Well, that's unfortunate.  I'll look into what needs doing w/r/t the python amqp library and rpms.

 
...is missing *.tgz bundle to use with the "pip install ipf" method as a user on an xsede login node.  That's also the directory for /latest/ . 
 
"3) Install the XSEDE version of the Information Publishing Framework (ipf-xsede):
   a) Download the .tgz file from http://software.xsede.org/production/ipf/ipf-xsede/latest/ "

"latest" is a symlink that always points to the most recent upload.

I've uploaded the tarball--though it shouldn't be necessary for a pip install:  ipf-1.5b1-2 has been uploaded to pypi.org so pip should get it from there.

ipf and amqp installed fine with pip, but without the tar bundle, where are the scripts for $INSTALL_DIR/ipv-VERSION/  ?  If you show me how to proceed without the tar bundle using just pip, I'll give it a try ( and you can fix the install guide ... )

Yes, this will obviously need to go in the install guide as well.

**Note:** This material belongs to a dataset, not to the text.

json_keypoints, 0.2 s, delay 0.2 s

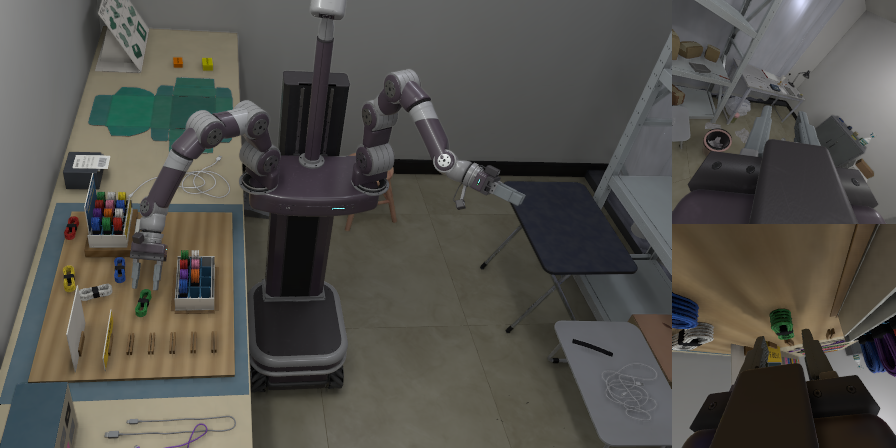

Your venv location /lib/python-3.x/site-packages/ will have an "ipf" directory which is the base of the ipf installation.  It will also have an "etc" directory that contains the workflow json directories, and the venv will have a "bin" that contains "ipf_configure_xsede" and "ipf_workflow"

 

 

awesome !
 
[arnoldg@login018 .local]$ ls -R `find . -name etc -print`
./lib/python3.6/site-packages/etc:
ipf
./lib/python3.6/site-packages/etc/ipf:
init.d  logging.conf  workflow  xsede
./lib/python3.6/site-packages/etc/ipf/init.d:
ipf-WORKFLOW
./lib/python3.6/site-packages/etc/ipf/workflow:
glue2  ipfinfo.json  ipfinfo_publish_periodic.json  sysinfo.json  sysinfo_publish.json  sysinfo_publish_periodic.json
./lib/python3.6/site-packages/etc/ipf/workflow/glue2:
templates
./lib/python3.6/site-packages/etc/ipf/workflow/glue2/templates:
abstractservice.json       extmodulesremote.json  modules.json            serviceremotepublish.json  slurm_compute.json
catalina_pbs_compute.json  ipfinfo_publish.json   openstack_compute.json  sge_activity.json
condor_compute.json        lmod.json              pbs_activity.json       sge_compute.json
extmodules.json            moab_pbs_compute.json  pbs_compute.json        slurm_activity.json
./lib/python3.6/site-packages/etc/ipf/xsede:
ca_certs.pem
[arnoldg@login018 .local]$ ls bin
ipf_configure_xsede  ipf_workflow
[arnoldg@login018 .local]$

For the install ( pip as user ) , i'm stuck at 4) d) trying to " ipf_workflow sysinfo.json".  I can't find a sysinfo.json file under ~/.local/lib/python3.6/site-packages/ipf, and ipf_workflow is up a few levels at ~/.local/bin/ .  How to proceed ?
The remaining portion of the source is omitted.